We obtained features for five genomic predictors based on the hg19 assembly: raw CADD scores from CADD version 1.3 (r0.3 Exome Aggregation Consortium dataset), DANN whole-genome SNV scores (Nov. 2014 version), FATHMM-MKL (Jan. 2015 version), fitCons multi-cell (i6 dataset) highly significant scores (p < ∼0.003), and LINSIGHT (Apr. 2017 version). We assessed performance by varying the score threshold at which a variant is called splice-disrupting (considering whether the score is positively or negatively correlated to δinclusion index). To consider the predictive power of conservation alone, we obtained phyloP 100-way (v1.4) nucleotide conservation for the hg19 genome for the SNV library. In addition, we obtained phastCons63 (v1.4) scores for 100-way eutherian mammalian nucleotide conservation for our SNV library and genome-wide SNVs from the ExAC consortium. To assess the functional effects of missense, exonic single nucleotide variants from the SNV library, we used variant annotations from PolyPhen (version 2.2.2) and SIFT (version 5.2.2).

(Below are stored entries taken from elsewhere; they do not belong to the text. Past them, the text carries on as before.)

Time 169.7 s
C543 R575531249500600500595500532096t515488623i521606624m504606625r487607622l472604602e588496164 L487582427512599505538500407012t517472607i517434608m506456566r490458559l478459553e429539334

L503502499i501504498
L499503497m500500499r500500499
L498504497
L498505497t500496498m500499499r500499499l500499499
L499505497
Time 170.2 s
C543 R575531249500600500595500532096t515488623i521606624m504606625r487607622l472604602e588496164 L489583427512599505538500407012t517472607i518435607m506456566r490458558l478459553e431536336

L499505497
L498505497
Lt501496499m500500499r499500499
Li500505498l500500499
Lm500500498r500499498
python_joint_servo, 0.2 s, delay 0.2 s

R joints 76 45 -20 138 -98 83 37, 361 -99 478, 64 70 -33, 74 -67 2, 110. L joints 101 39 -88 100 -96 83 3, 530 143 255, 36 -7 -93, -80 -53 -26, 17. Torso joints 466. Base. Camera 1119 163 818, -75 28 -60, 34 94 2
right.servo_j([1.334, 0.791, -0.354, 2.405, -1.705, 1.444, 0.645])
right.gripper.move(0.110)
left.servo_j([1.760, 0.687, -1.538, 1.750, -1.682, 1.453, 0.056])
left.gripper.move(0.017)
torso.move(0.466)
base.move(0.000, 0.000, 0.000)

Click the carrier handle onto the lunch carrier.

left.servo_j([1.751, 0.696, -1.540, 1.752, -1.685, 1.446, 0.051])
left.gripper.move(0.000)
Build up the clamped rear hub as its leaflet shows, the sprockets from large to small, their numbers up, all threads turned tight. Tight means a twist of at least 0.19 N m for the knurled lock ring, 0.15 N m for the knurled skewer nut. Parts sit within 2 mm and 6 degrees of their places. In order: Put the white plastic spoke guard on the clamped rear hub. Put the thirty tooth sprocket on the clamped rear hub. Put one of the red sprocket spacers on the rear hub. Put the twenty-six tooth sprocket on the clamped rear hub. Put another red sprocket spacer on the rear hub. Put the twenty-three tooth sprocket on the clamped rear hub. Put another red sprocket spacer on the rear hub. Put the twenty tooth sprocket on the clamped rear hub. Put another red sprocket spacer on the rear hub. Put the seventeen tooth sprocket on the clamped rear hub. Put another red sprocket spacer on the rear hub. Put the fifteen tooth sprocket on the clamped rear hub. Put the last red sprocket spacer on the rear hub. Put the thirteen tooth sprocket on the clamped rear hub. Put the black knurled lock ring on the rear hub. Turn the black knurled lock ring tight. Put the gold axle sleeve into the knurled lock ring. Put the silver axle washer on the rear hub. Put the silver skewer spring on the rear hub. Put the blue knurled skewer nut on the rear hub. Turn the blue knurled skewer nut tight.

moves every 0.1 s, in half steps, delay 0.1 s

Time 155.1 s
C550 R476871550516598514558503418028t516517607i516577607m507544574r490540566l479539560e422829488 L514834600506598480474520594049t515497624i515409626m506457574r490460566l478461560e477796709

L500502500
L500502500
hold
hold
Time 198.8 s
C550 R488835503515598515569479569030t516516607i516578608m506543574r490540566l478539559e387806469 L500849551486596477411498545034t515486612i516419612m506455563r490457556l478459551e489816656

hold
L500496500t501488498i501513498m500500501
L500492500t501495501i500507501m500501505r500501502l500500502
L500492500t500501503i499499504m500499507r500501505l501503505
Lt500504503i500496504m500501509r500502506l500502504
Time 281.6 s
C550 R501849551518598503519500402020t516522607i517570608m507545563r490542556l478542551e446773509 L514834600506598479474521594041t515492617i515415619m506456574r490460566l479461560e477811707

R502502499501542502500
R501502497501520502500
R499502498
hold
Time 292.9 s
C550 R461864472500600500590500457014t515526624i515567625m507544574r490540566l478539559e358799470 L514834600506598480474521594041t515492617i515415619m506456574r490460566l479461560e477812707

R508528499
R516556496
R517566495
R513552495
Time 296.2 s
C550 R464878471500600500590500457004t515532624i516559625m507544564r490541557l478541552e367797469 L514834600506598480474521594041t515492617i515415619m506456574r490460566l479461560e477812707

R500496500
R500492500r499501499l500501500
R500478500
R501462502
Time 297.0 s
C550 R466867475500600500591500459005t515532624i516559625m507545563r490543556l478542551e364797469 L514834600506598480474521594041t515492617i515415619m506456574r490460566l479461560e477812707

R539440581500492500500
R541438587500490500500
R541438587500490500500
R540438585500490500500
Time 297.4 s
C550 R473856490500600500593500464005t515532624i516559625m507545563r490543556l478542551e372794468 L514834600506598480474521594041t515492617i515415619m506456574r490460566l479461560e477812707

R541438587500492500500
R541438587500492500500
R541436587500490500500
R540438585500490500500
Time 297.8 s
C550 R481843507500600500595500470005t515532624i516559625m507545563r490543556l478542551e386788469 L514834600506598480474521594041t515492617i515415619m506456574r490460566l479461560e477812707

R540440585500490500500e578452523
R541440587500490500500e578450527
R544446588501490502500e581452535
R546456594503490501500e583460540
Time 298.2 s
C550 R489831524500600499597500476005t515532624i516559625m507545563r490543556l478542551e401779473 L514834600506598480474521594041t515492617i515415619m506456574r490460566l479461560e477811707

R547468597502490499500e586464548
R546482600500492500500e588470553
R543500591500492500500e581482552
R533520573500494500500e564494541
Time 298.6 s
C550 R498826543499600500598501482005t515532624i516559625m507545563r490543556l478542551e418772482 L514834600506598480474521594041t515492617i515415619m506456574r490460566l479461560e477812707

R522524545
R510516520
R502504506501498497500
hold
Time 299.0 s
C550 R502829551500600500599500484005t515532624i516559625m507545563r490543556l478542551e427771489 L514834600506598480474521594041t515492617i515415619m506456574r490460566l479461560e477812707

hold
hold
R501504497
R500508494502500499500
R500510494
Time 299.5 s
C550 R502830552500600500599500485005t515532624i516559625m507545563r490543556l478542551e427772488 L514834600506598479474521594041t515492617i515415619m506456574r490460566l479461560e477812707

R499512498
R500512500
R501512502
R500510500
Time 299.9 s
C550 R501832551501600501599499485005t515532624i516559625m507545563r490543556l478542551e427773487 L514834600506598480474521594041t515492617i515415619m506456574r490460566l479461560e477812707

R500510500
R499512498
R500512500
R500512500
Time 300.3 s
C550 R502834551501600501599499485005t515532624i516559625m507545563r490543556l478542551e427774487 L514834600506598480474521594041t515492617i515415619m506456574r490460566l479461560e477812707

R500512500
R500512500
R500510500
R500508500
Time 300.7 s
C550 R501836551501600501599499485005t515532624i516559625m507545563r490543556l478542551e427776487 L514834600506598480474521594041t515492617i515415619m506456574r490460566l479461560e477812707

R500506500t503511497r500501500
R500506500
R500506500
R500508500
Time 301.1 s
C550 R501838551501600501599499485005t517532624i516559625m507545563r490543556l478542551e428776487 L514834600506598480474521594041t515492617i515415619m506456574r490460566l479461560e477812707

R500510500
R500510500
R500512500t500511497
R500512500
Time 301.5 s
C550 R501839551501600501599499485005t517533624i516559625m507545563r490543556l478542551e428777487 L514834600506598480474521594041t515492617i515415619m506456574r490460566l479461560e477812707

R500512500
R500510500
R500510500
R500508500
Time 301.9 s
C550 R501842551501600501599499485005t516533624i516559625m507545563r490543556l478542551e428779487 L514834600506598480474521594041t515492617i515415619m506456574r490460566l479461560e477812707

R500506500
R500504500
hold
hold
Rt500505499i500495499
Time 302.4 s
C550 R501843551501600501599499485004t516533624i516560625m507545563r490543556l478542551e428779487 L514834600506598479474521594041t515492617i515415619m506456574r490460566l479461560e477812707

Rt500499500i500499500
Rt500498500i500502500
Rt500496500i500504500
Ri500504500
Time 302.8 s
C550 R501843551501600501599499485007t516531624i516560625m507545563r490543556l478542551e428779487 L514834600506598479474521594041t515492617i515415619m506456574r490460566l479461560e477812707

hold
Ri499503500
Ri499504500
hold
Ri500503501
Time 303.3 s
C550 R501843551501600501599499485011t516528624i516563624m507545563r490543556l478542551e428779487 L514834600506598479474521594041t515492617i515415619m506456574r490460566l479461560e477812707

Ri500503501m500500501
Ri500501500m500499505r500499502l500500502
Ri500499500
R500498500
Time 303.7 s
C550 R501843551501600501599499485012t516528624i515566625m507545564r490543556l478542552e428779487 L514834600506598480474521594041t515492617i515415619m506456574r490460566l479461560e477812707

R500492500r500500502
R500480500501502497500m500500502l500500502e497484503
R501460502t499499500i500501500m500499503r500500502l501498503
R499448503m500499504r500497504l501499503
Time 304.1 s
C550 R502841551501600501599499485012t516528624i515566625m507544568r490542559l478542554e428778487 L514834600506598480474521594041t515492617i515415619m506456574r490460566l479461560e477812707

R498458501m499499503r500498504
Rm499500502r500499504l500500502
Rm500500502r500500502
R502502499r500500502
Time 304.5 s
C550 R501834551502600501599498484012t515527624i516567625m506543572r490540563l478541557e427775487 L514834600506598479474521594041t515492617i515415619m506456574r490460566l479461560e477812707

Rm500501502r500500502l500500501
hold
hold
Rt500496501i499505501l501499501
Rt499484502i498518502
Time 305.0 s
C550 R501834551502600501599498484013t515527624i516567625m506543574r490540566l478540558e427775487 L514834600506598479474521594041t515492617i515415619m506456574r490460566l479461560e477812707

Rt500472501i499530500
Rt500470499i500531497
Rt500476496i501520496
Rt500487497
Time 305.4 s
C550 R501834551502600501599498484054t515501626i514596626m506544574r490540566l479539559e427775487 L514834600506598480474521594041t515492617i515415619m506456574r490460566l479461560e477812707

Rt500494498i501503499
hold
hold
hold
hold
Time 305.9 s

Assessment of deep learning and genomic predictors
We assessed above predictors using receiver operating characteristic and precision-recall analysis. We used the pROC package version 1.10.0 to compute and plot the ROC curves, calculate the 95% confidence interval, and calculate the area under the curve. The precision recall curves were plotted with a custom function which evaluates each method by varying the score threshold at which a sequence is classified as an SDV, and calculating the corresponding precision and recall. The area under the precision recall curve is calculated with the trapz function in R.
Software
bbmerge from the BBMap suite57 (BBtools package version 37) was used to merge raw paired-end sequencing files. Custom python and bash scripts used for read processing, and mapping reference and synthetic error read counts. Further analysis was performed with Python 2.7, using Pandas v0.21.0 and Numpy v1.13.3, and R v3.4.2, using dplyr v0.7.4 and ggplot2 v2.2.1. Variant analyses were performed using Ensembl Variant Effect Predictor (v80), kpLogo (2017), CADD (v1.3), DANN (Nov. 2014 version), FATHMM-MKL (Jan. 2015 version), fitCons (i6 dataset), HAL (git/ca54d11), LINSIGHT (Apr. 2017 version), phastCons (v1.4), phyloP (v1.4), PolyPhen (version 2.2.2) and SIFT (version 5.2.2) and SPANR (git/5bd33c0).
Code availability
All codes needed to reproduce the analyses is included in the following repository: https://github.com/KosuriLab/MFASS
Data availability
Raw sequencing data are available upon publication. Processed data sets are available upon request.
Acknowledgments
This work was supported by the National Institutes of Health (5U01HG007912 & DP2GM114829 to S.K.), the NIH Biomedical Big Data Training Grant (T32CA201160 to C.B.), Searle Scholars Program [to S.K.], Department of Energy (DE-FC02-02ER63421 to S.K.), UCLA, and Linda and Fred Wudl. We thank Ron Weiss for the original landing pad cell line, Felicia Codrea and Jessica Scholes (UCLA BSCRC flow cytometry core), and the BSCRC high throughput sequencing core for technical assistance. We thank X. Grace Xiao, Douglas Black, and George Church for guidance while developing MFASS.
Footnotes
↵† The authors wish it to be known that, in their opinion, the first two authors should be regarded as joint First Authors.